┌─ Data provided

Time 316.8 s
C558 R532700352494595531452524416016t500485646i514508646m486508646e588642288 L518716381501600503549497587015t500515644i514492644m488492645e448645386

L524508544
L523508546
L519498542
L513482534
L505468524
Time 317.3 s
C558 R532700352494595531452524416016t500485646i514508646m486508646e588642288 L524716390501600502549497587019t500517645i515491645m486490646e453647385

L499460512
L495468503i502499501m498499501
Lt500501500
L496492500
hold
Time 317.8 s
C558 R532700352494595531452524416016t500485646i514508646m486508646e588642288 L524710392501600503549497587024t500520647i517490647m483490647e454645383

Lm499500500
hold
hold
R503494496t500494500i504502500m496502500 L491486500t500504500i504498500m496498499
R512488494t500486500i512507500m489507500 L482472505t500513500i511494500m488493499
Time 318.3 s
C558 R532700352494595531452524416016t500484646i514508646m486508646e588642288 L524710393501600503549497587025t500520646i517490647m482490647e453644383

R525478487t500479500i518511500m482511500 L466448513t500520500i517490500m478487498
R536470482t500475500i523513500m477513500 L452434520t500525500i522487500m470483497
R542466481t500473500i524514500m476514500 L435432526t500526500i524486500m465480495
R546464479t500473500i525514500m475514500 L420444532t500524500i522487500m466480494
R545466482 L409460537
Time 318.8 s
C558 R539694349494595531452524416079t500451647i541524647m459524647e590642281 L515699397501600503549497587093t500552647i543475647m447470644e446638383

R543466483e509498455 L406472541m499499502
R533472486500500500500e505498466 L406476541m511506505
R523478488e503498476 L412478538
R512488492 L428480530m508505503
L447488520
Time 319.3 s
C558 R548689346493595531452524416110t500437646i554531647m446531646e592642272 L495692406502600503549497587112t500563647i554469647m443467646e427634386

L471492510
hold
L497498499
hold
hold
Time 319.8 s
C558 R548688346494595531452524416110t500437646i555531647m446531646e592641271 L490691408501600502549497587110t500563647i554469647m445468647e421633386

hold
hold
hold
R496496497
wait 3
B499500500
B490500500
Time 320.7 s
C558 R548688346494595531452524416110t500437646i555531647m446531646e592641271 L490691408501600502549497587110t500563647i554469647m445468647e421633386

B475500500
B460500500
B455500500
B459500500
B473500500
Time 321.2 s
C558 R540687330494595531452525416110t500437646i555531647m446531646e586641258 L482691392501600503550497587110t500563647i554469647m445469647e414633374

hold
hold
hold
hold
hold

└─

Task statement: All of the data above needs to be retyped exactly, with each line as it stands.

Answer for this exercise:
Time 316.8 s
C558 R532700352494595531452524416016t500485646i514508646m486508646e588642288 L518716381501600503549497587015t500515644i514492644m488492645e448645386

L524508544
L523508546
L519498542
L513482534
L505468524
Time 317.3 s
C558 R532700352494595531452524416016t500485646i514508646m486508646e588642288 L524716390501600502549497587019t500517645i515491645m486490646e453647385

L499460512
L495468503i502499501m498499501
Lt500501500
L496492500
hold
Time 317.8 s
C558 R532700352494595531452524416016t500485646i514508646m486508646e588642288 L524710392501600503549497587024t500520647i517490647m483490647e454645383

Lm499500500
hold
hold
R503494496t500494500i504502500m496502500 L491486500t500504500i504498500m496498499
R512488494t500486500i512507500m489507500 L482472505t500513500i511494500m488493499
Time 318.3 s
C558 R532700352494595531452524416016t500484646i514508646m486508646e588642288 L524710393501600503549497587025t500520646i517490647m482490647e453644383

R525478487t500479500i518511500m482511500 L466448513t500520500i517490500m478487498
R536470482t500475500i523513500m477513500 L452434520t500525500i522487500m470483497
R542466481t500473500i524514500m476514500 L435432526t500526500i524486500m465480495
R546464479t500473500i525514500m475514500 L420444532t500524500i522487500m466480494
R545466482 L409460537
Time 318.8 s
C558 R539694349494595531452524416079t500451647i541524647m459524647e590642281 L515699397501600503549497587093t500552647i543475647m447470644e446638383

R543466483e509498455 L406472541m499499502
R533472486500500500500e505498466 L406476541m511506505
R523478488e503498476 L412478538
R512488492 L428480530m508505503
L447488520
Time 319.3 s
C558 R548689346493595531452524416110t500437646i554531647m446531646e592642272 L495692406502600503549497587112t500563647i554469647m443467646e427634386

L471492510
hold
L497498499
hold
hold
Time 319.8 s
C558 R548688346494595531452524416110t500437646i555531647m446531646e592641271 L490691408501600502549497587110t500563647i554469647m445468647e421633386

hold
hold
hold
R496496497
wait 3
B499500500
B490500500
Time 320.7 s
C558 R548688346494595531452524416110t500437646i555531647m446531646e592641271 L490691408501600502549497587110t500563647i554469647m445468647e421633386

B475500500
B460500500
B455500500
B459500500
B473500500
Time 321.2 s
C558 R540687330494595531452525416110t500437646i555531647m446531646e586641258 L482691392501600503550497587110t500563647i554469647m445469647e414633374

hold
hold
hold
hold
hold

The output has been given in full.